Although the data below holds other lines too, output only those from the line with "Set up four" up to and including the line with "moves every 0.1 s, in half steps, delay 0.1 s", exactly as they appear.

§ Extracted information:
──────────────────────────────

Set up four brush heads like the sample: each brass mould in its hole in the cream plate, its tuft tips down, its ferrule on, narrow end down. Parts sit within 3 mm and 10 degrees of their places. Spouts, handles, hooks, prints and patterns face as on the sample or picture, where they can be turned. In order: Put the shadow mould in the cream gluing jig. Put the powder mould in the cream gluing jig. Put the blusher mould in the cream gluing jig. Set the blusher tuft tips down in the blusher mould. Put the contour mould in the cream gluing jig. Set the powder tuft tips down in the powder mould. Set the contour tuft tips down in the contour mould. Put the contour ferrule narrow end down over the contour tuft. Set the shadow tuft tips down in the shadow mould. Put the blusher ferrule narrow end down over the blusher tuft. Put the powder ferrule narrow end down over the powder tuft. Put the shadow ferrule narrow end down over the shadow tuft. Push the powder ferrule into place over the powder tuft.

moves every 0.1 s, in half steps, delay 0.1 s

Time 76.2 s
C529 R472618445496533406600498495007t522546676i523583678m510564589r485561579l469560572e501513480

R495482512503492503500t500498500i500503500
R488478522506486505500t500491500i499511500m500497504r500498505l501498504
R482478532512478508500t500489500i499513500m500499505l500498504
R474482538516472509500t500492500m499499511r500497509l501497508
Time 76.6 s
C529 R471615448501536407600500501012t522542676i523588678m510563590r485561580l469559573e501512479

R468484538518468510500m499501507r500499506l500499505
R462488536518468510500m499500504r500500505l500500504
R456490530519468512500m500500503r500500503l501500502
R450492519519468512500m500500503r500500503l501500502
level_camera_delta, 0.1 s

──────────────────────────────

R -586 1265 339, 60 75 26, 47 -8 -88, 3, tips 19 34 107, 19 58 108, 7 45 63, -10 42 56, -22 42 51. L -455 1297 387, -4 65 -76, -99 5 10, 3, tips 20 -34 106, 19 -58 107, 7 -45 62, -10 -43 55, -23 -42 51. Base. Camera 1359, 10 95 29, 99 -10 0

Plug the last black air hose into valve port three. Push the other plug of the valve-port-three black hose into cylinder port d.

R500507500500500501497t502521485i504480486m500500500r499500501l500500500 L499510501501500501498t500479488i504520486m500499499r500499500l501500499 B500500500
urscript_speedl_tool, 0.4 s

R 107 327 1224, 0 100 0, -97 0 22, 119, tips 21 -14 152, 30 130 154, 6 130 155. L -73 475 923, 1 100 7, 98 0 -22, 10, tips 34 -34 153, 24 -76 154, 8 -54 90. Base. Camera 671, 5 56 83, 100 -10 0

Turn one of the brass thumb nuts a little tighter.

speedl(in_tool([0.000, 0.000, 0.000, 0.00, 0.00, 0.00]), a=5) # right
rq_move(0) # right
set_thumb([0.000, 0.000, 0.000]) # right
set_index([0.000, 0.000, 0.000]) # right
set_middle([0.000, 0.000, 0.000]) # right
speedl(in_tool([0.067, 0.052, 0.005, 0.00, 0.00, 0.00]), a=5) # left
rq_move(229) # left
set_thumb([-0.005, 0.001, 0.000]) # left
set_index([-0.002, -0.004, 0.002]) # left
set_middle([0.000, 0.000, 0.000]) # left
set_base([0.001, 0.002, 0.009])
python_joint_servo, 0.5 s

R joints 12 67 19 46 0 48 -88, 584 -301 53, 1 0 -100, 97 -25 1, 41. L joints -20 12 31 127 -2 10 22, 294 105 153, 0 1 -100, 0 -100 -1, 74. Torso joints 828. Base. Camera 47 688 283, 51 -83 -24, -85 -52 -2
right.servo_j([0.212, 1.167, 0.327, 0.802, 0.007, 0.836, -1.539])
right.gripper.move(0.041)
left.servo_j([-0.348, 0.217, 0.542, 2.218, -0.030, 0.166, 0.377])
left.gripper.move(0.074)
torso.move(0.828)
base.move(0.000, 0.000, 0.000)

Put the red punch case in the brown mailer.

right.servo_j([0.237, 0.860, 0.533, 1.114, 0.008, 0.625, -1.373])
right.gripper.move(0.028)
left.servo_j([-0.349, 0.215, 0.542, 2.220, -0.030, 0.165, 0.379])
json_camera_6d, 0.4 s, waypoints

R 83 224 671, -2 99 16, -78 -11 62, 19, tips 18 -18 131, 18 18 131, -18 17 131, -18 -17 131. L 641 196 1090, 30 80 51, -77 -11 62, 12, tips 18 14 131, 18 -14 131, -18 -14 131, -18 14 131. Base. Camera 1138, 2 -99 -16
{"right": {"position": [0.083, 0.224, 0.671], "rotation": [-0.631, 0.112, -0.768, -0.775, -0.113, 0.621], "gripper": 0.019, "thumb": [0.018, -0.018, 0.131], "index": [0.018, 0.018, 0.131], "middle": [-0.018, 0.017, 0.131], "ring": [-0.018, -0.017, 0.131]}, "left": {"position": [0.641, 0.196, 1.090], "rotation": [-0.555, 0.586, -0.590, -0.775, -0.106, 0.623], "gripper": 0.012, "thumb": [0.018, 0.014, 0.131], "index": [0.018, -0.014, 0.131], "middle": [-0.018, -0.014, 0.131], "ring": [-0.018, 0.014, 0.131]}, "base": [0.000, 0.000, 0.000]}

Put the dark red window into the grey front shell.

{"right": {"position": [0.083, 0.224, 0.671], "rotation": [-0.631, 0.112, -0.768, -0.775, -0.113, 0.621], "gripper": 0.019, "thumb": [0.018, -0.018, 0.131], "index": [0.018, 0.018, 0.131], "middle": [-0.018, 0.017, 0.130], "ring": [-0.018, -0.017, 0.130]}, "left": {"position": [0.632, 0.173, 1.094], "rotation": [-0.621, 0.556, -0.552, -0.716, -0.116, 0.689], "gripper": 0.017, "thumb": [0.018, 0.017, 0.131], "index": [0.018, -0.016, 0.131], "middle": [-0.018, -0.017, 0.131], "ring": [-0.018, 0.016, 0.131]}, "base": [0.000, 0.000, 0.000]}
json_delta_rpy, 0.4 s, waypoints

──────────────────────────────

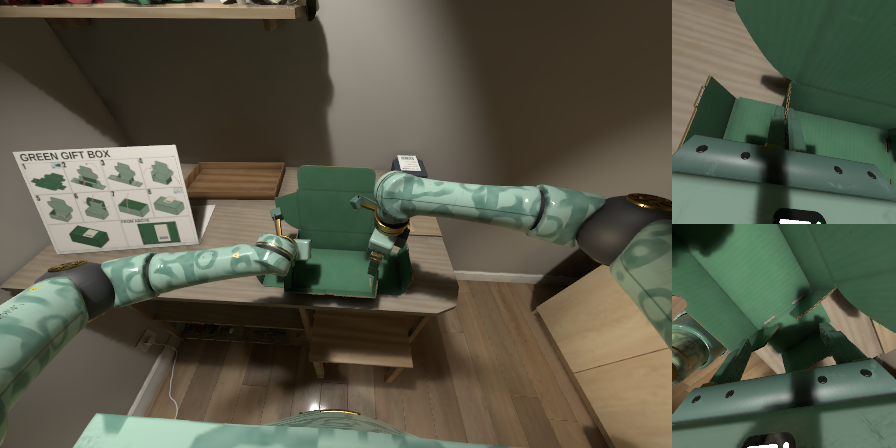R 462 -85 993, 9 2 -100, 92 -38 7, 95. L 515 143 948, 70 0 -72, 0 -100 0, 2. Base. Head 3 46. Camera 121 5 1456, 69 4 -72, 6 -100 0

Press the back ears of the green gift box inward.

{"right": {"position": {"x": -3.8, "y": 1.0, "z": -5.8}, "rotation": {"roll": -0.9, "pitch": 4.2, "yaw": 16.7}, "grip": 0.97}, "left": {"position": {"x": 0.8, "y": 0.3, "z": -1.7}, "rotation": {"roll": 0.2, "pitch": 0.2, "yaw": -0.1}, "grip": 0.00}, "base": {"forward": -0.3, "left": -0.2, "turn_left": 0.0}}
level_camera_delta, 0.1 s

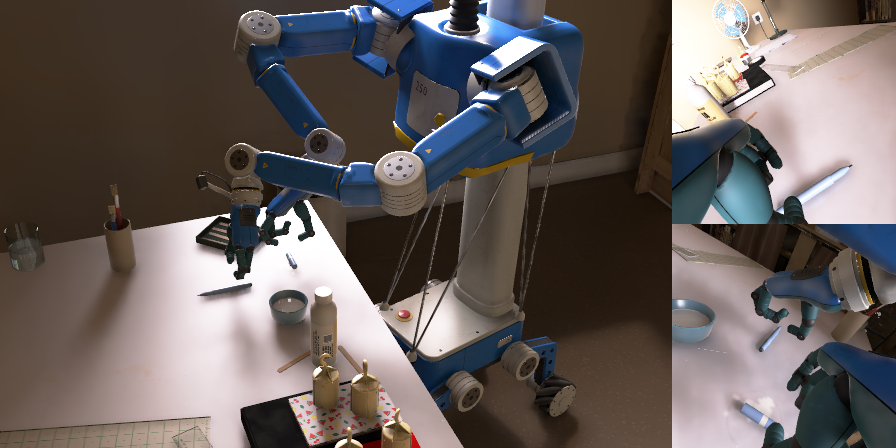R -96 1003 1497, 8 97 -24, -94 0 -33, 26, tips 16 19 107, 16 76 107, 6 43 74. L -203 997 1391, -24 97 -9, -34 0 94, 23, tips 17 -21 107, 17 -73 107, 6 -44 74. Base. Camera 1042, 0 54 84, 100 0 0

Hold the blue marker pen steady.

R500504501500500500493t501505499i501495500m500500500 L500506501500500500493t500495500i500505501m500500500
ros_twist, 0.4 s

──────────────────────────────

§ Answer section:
Set up four brush heads like the sample: each brass mould in its hole in the cream plate, its tuft tips down, its ferrule on, narrow end down. Parts sit within 3 mm and 10 degrees of their places. Spouts, handles, hooks, prints and patterns face as on the sample or picture, where they can be turned. In order: Put the shadow mould in the cream gluing jig. Put the powder mould in the cream gluing jig. Put the blusher mould in the cream gluing jig. Set the blusher tuft tips down in the blusher mould. Put the contour mould in the cream gluing jig. Set the powder tuft tips down in the powder mould. Set the contour tuft tips down in the contour mould. Put the contour ferrule narrow end down over the contour tuft. Set the shadow tuft tips down in the shadow mould. Put the blusher ferrule narrow end down over the blusher tuft. Put the powder ferrule narrow end down over the powder tuft. Put the shadow ferrule narrow end down over the shadow tuft. Push the powder ferrule into place over the powder tuft.

moves every 0.1 s, in half steps, delay 0.1 s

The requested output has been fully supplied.